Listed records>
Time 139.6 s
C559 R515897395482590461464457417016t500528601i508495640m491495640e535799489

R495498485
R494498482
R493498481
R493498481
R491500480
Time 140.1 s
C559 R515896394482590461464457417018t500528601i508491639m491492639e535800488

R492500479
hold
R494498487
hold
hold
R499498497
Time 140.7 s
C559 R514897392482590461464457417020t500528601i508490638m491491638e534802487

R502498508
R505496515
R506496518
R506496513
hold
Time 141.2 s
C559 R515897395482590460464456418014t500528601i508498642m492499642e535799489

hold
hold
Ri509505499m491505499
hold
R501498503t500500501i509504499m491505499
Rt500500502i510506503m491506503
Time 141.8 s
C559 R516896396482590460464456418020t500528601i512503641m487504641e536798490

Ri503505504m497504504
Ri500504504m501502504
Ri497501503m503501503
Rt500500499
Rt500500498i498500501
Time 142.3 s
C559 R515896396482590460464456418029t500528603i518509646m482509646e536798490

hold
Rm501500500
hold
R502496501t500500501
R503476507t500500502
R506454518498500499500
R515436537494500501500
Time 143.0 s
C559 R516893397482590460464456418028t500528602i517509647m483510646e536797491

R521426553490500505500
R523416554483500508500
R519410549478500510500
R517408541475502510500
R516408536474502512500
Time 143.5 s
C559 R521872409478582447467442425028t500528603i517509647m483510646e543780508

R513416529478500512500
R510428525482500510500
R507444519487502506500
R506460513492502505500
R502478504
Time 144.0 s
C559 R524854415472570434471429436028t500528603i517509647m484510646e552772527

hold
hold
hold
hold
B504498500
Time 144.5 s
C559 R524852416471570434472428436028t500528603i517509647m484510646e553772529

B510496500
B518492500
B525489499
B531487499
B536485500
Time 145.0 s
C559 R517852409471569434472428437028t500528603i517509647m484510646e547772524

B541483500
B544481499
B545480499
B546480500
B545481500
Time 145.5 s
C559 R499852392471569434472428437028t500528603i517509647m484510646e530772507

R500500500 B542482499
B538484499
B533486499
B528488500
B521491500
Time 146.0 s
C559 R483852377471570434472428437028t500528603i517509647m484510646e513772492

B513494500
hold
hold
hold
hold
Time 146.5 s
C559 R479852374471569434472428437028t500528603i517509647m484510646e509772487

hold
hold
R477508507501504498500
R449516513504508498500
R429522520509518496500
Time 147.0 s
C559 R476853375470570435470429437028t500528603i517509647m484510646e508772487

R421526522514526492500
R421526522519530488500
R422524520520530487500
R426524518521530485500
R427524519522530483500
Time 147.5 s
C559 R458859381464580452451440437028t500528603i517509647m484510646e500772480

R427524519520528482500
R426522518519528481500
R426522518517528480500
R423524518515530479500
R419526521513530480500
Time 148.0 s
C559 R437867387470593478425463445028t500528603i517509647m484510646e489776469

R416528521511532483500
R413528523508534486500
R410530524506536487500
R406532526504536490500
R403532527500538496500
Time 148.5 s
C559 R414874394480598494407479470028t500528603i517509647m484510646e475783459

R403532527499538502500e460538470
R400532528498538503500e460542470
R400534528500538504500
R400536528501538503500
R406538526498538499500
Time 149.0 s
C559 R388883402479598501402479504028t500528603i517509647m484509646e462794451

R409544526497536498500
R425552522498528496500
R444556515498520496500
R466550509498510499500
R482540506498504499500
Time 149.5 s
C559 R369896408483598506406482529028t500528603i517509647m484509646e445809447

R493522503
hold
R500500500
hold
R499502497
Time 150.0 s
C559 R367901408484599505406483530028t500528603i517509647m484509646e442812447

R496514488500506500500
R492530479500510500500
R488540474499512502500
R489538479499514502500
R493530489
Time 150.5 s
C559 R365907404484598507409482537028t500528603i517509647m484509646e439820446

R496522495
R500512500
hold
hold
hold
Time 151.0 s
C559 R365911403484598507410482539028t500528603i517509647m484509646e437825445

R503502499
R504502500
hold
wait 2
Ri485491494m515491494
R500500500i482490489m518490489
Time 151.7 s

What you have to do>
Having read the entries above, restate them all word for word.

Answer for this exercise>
Time 139.6 s
C559 R515897395482590461464457417016t500528601i508495640m491495640e535799489

R495498485
R494498482
R493498481
R493498481
R491500480
Time 140.1 s
C559 R515896394482590461464457417018t500528601i508491639m491492639e535800488

R492500479
hold
R494498487
hold
hold
R499498497
Time 140.7 s
C559 R514897392482590461464457417020t500528601i508490638m491491638e534802487

R502498508
R505496515
R506496518
R506496513
hold
Time 141.2 s
C559 R515897395482590460464456418014t500528601i508498642m492499642e535799489

hold
hold
Ri509505499m491505499
hold
R501498503t500500501i509504499m491505499
Rt500500502i510506503m491506503
Time 141.8 s
C559 R516896396482590460464456418020t500528601i512503641m487504641e536798490

Ri503505504m497504504
Ri500504504m501502504
Ri497501503m503501503
Rt500500499
Rt500500498i498500501
Time 142.3 s
C559 R515896396482590460464456418029t500528603i518509646m482509646e536798490

hold
Rm501500500
hold
R502496501t500500501
R503476507t500500502
R506454518498500499500
R515436537494500501500
Time 143.0 s
C559 R516893397482590460464456418028t500528602i517509647m483510646e536797491

R521426553490500505500
R523416554483500508500
R519410549478500510500
R517408541475502510500
R516408536474502512500
Time 143.5 s
C559 R521872409478582447467442425028t500528603i517509647m483510646e543780508

R513416529478500512500
R510428525482500510500
R507444519487502506500
R506460513492502505500
R502478504
Time 144.0 s
C559 R524854415472570434471429436028t500528603i517509647m484510646e552772527

hold
hold
hold
hold
B504498500
Time 144.5 s
C559 R524852416471570434472428436028t500528603i517509647m484510646e553772529

B510496500
B518492500
B525489499
B531487499
B536485500
Time 145.0 s
C559 R517852409471569434472428437028t500528603i517509647m484510646e547772524

B541483500
B544481499
B545480499
B546480500
B545481500
Time 145.5 s
C559 R499852392471569434472428437028t500528603i517509647m484510646e530772507

R500500500 B542482499
B538484499
B533486499
B528488500
B521491500
Time 146.0 s
C559 R483852377471570434472428437028t500528603i517509647m484510646e513772492

B513494500
hold
hold
hold
hold
Time 146.5 s
C559 R479852374471569434472428437028t500528603i517509647m484510646e509772487

hold
hold
R477508507501504498500
R449516513504508498500
R429522520509518496500
Time 147.0 s
C559 R476853375470570435470429437028t500528603i517509647m484510646e508772487

R421526522514526492500
R421526522519530488500
R422524520520530487500
R426524518521530485500
R427524519522530483500
Time 147.5 s
C559 R458859381464580452451440437028t500528603i517509647m484510646e500772480

R427524519520528482500
R426522518519528481500
R426522518517528480500
R423524518515530479500
R419526521513530480500
Time 148.0 s
C559 R437867387470593478425463445028t500528603i517509647m484510646e489776469

R416528521511532483500
R413528523508534486500
R410530524506536487500
R406532526504536490500
R403532527500538496500
Time 148.5 s
C559 R414874394480598494407479470028t500528603i517509647m484510646e475783459

R403532527499538502500e460538470
R400532528498538503500e460542470
R400534528500538504500
R400536528501538503500
R406538526498538499500
Time 149.0 s
C559 R388883402479598501402479504028t500528603i517509647m484509646e462794451

R409544526497536498500
R425552522498528496500
R444556515498520496500
R466550509498510499500
R482540506498504499500
Time 149.5 s
C559 R369896408483598506406482529028t500528603i517509647m484509646e445809447

R493522503
hold
R500500500
hold
R499502497
Time 150.0 s
C559 R367901408484599505406483530028t500528603i517509647m484509646e442812447

R496514488500506500500
R492530479500510500500
R488540474499512502500
R489538479499514502500
R493530489
Time 150.5 s
C559 R365907404484598507409482537028t500528603i517509647m484509646e439820446

R496522495
R500512500
hold
hold
hold
Time 151.0 s
C559 R365911403484598507410482539028t500528603i517509647m484509646e437825445

R503502499
R504502500
hold
wait 2
Ri485491494m515491494
R500500500i482490489m518490489
Time 151.7 s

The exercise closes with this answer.